Now, let’s go one step further and try to format also decimals. For that, we’ll split a number into dollars (integers) and pennies (two digits after comma, rounded if necessary).
function getDollarsPennies(money::Flt)::Tuple{Int, Int}
@assert money >= 0 "money must be >= 0"
integralPart::Int = floor(Int, money)
decimalPart::Flt = money % 1
return (integralPart, round(Int, decimalPart*100))
end
Once we got it, we will use fmtMoney(n::Int)::Str to format the dollars to which we’ll append the pennies:
function fmtMoney(n::Flt)::Str
@assert n >= 0 "n must be >= 0"
dollars::Int, pennies::Int = getDollarsPennies(n)

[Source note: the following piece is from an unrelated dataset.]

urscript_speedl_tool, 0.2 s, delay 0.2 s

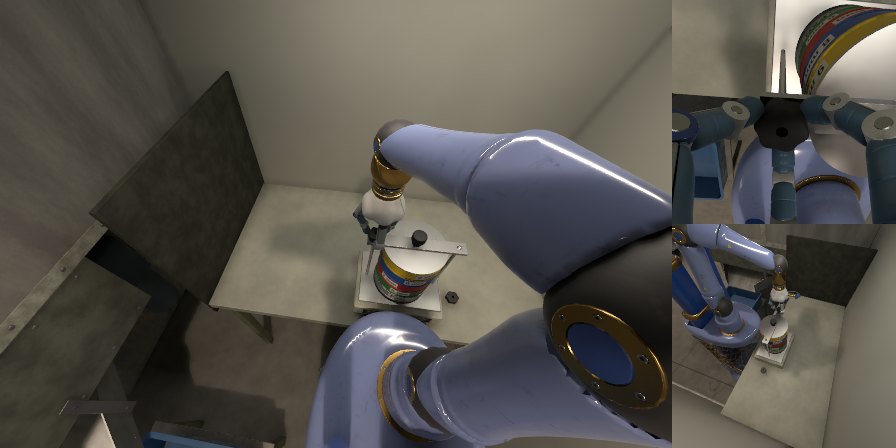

result::Str = fmtMoney(dollars)
return string(result, ".", pennies)
end
Time to test it out:
nums = [0, 0.1, 1, 1.2, 12., 12.34, 123.456,
1234, 12345, 12345.67, 123456.7, 1234567.89]
fmtMoney.(nums) .* " USD"
[
"0.0 USD",
"0.10 USD",
"1.0 USD",
"1.20 USD",
"12.0 USD",
"12.34 USD",
"123.46 USD",
"1,234.0 USD",
"12,345.0 USD",
"12,345.67 USD",
"123,456.70 USD",
"1,234,567.89 USD"
]
Looks like we finished the job. Regular expressions are worth learning even at a relatively basic level. Sometimes they can really speed things up or reduce the amount of code.